I am a woman who was raised as a child in a tradition of simplicity and modesty of dress. As an adult, I chose to embrace that style as my own. I have always lived with a close eye on my outward appearance and a heightened awareness of modesty; it is my comfort zone. I make no excuses, and I gladly stand where I am, but I realize others may not have that background. Yet, as the mother of a teenage son and the wife of a man who is also a pastor, I see from another angle that there is validation for taking care in the way we dress. I have to admit a sense of frustration with Christian women whose short skirts or cleavage-baring tops have me telling my son "Try to focus on her face." I do feel a degree of incredulity at women who claim Christ as Lord and yet make clothing choices that hug the curves and cling to the form and show way too much skin. I really don't get that. It seems to be living in oblivion to reality.
And yet, as a woman who has lived her entire life in the church world, I also admit frustration with the overdone attempts to "protect our men." I have heard statements made (with good intention) that were too hard on women, that did seem to make the female body a thing of shame, something to be hidden from babyhood. I have heard talks which seem to emasculate men, making them out to be powerless against sexual lust unless women helped them out.
Perhaps the biggest pet peeve of mine, as a musician, was the "piano curtain" modesty shield. While I totally understand the whole "pianist on an elevated platform, legs in view, etc." to me it seemed that it was distrustful of women, that it doubted we could dress or sit decorously. I'm sure that was not the reason, and, perhaps, for me, that was my own bit of rebellion, my own statement of " it's your problem, not mine" my own version of pretending that a woman's body has no affect. In the end, I need to take my own advice; if a piano curtain helps others to godliness, then it is all right. Since I don't fully understand the temptations of men, I cannot expect to understand what they find helpful.

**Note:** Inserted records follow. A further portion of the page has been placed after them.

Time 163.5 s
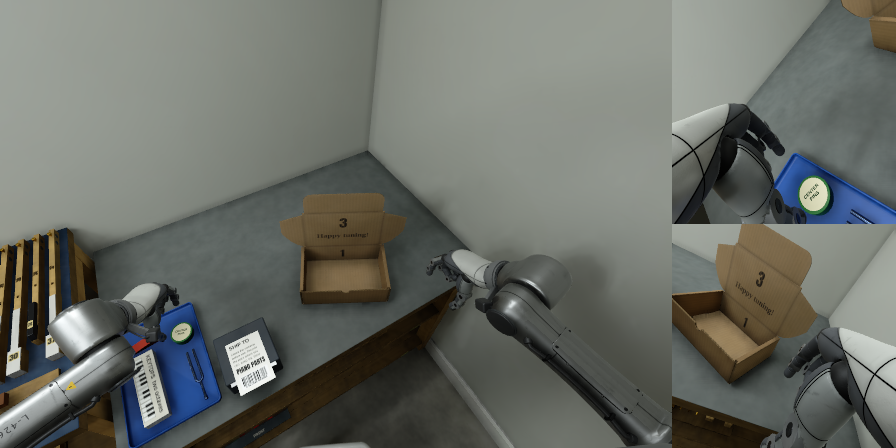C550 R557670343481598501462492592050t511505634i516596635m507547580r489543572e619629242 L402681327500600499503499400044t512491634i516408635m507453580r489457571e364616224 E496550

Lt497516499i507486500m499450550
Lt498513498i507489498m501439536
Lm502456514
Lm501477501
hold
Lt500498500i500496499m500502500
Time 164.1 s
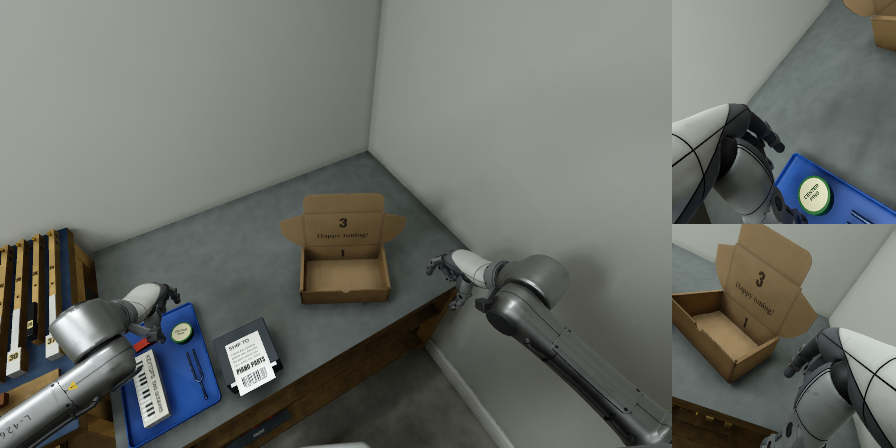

A point of clarification though. . . some religions (Islam, for instance) would take this to the extreme, claiming that a woman's very body is inherently sinful and a tool to make men sin. There is a need for balance and good biblical sense and the guidance of the Holy Spirit.
So, to some degree, I know a little of both sides of this fence, and at this point in my journey, here are some other things I think I know:
1. A woman's body has power.
2. After the Fall in the Garden, sexuality was skewed and clothing was designed by God to cover nakedness. ( As I read it, that's pretty much the way it is).
3. Clothing design today trends toward revealing the feminine form by tight-fit or by exposure, not covering it.
4. Men have an internal radar that cannot ignore the female body. They are powerfully affected by sight. Exposed skin, clinging clothing invites their eyes.
5. We are responsible to help others on toward godliness, not hinder them.
6. Men are commanded to control their passions and thoughts by God's grace.
7. Women are instructed to dress in "respectable apparel, with modesty and self-control." (1 Tim. 2:9, ESV)
8. Yoga pants/leggings have sex appeal; they draw men's eyes. I haven't heard anyone deny it.
9. Veronica's decision not to wear leggings or yoga pants in public was made out of a desire to honor God and her husband and other men. She was courageous and she was right.
10. Ultimately, in the way we dress, think, act and "whatever we do, " we are to do it all "to the glory of God." (1 Cor. 10:31, ESV) That's the filter that brings it all into focus.